Even Worse: College Math!

However, you needed an undergraduate degree before law school. (Ok…we’re talking about me, not my friend.) Thanks to the aforementioned miracle of passing calculus, my major at Iowa only required one math for graduation, at least at the time. That class was 22M-One, which was literally known on campus as 22M-Dumb. Still, I had to take the class twice. During the first try, halfway through the final exam, my friend got up, left his paper, and simply walked out. He knew he would flunk, so why torture himself or waste anyone else’s time? He barely passed the second time, and only did so after extensive tutoring.

Just curious, anyone have “math phobia” as bad as young me? This school daze story has a happy ending though. Eventually I got past my major fear of math and was able to master the rules of math, especially as they relate to estate planning.

This Math Makes Sense

I know someone in your life (probably an engineer or actuary) has undoubtedly told you that math is fun and easy. But, when it comes to the IRA Charitable Rollover (AKA qualified charitable distribution (QCD)), this small bit of math really is!

You only need to remember six numbers:

  • 70.5 (years)
  • $100,000
  • 1 (as in one plan)
  • Zero (as in taxes owed if you do this right)
  • Zero again (as in, zero gifts in return);
  • 100% (every time I write about the IRA Charitable Rollover, I always get a certain response).

70.5 years of age

There are two threshold requirements to take advantage of a special provision known as the IRA Charitable Rollover. The first is that to be eligible you must be 70.5 years of age or older. An important nuance to note is the required annual distribution is based on the year the participant reaches age 70.5, not the day they reach that age.

The second threshold requirement is the IRA Charitable Rollover applies to IRAs only. Under the law, charitable gifts can only be made from traditional IRAs or Roth IRAs. The IRA Charitable Rollover does not apply to 403(b) plans, 401(k) plans, pension plans, and other retirement benefit plans. (I’ll discuss another great option, however, for these other retirement benefit plans, so be sure to read to the end of this blog post).

equation on a chalkboard

$100,000

Sure, living to 70.5 is great in itself, but it’s also the age where IRA Charitable Rollover allows individuals to donate up to $100,000 from their IRAs directly to charity, without having to count the distributions as taxable income.

One Plan

A donor’s total combined charitable IRA rollover contributions cannot exceed $100,000 in any one year. The limit is per IRA owner, not per individual IRA account. Also, this amount is not portable (i.e., sharable) between spouses.

Zero (as in Zero Taxes)

The IRA Charitable Rollover permits taxpayers to make donations directly to charitable organizations from their IRAs without counting this money as part of their adjusted gross income (AGI). Consequently, this means not paying any taxes on them. You read that correctly: folks who are 70.5 years or older are able to transfer donations from their IRA directly to charity, up to $100,000, with ZERO taxes on that money!

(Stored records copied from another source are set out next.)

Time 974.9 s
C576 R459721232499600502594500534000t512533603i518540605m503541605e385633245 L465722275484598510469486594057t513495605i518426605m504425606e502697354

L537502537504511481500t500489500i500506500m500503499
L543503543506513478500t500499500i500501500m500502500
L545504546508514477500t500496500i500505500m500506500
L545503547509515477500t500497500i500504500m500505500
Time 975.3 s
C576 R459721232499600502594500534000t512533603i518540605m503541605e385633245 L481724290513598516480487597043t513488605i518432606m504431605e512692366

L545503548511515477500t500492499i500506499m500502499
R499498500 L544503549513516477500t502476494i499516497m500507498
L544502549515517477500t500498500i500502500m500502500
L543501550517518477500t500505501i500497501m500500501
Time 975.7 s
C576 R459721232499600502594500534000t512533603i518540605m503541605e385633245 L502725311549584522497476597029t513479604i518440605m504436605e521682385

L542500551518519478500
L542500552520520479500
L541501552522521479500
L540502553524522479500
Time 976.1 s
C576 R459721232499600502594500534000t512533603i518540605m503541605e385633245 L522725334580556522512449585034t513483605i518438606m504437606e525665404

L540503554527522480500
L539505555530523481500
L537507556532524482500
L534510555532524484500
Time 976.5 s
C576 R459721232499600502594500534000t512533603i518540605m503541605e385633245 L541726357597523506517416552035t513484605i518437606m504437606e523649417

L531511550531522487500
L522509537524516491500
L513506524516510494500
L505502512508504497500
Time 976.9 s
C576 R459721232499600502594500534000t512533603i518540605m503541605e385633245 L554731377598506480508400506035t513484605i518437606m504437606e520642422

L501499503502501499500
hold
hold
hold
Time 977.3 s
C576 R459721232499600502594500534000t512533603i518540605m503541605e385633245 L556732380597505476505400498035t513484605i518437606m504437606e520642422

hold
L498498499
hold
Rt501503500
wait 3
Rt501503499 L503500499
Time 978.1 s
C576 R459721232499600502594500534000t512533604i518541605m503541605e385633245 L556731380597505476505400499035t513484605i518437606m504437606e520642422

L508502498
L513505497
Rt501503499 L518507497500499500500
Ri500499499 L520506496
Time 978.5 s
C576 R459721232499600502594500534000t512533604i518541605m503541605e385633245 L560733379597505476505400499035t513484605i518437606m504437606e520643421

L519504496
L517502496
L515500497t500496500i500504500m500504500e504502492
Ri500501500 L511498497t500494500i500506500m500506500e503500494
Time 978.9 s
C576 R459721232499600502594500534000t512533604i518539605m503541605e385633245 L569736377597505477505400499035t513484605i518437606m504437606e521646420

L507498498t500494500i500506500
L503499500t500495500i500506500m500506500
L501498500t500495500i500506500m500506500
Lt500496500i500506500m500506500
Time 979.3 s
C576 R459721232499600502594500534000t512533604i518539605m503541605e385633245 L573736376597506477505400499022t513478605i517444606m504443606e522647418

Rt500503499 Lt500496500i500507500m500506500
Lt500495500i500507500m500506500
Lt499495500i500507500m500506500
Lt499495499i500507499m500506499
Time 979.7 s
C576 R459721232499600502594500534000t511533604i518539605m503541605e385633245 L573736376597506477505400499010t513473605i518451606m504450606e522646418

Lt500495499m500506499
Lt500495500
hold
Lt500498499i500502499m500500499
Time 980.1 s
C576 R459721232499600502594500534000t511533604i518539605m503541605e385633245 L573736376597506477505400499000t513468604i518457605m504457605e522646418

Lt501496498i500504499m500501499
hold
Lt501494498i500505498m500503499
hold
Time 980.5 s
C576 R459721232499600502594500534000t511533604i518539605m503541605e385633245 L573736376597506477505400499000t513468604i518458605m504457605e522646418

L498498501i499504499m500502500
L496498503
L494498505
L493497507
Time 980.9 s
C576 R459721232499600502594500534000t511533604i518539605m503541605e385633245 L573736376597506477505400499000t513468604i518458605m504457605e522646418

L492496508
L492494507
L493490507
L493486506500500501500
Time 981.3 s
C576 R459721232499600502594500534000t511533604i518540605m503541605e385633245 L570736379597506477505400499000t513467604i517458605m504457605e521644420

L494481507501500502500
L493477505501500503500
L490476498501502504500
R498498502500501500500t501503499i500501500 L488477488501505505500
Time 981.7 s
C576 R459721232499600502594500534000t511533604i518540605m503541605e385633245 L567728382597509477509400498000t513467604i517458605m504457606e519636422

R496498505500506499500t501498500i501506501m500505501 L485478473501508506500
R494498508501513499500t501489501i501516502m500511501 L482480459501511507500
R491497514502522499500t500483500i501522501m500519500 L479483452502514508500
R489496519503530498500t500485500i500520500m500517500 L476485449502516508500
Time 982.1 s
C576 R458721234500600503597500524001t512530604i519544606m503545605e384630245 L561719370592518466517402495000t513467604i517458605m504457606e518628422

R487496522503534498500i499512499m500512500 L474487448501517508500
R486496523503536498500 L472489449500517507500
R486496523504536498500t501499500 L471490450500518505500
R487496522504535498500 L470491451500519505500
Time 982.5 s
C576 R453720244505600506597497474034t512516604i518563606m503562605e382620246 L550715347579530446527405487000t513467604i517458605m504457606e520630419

What charities/nonprofits are eligible to receive the donation(s)?

Charitable contributions from an IRA must go directly to a qualified public charity. Contributions to donor advised funds and private foundations, except in certain (narrow) circumstances, do not qualify for tax-free IRA rollover contributions.

Allow me to emphasize the gift must go directly to the charity. A donor cannot withdraw the money, and then give it to charity. Rather, the IRA administrator must send the donation straight to the charity.

Zero (as in gifts/services back from charity)

Donors cannot receive any goods or services in return for IRA Charitable Rollover amounts in order to qualify for tax-free treatment. As one philanthropist explained, “Why would you want to (potentially) mess up a $100,000 tax-free donation by getting a $25 tote bag?” No matter how good the bag looks, it’s not worth that!

70.5 years of age and IRAs only

Once again, to be eligible you must be 70.5 years or older. Also, qualifying gifts can only be made from traditional IRAs or Roth IRAs. Charitable donations from 403(b) plans, 401(k) plans, pension plans, and other retirement plans are not covered by the IRA Charitable Rollover law.

100%

Every time I write about the IRA Charitable Rollover, I receive communication from someone saying that life sucks because they don’t qualify for the Rollover. They aren’t 70.5 years old, or they have a different retirement benefit plan than an IRA, or both.

But, here’s the thing, anyone can still use their retirement benefit plan(s) to help their favorite charities.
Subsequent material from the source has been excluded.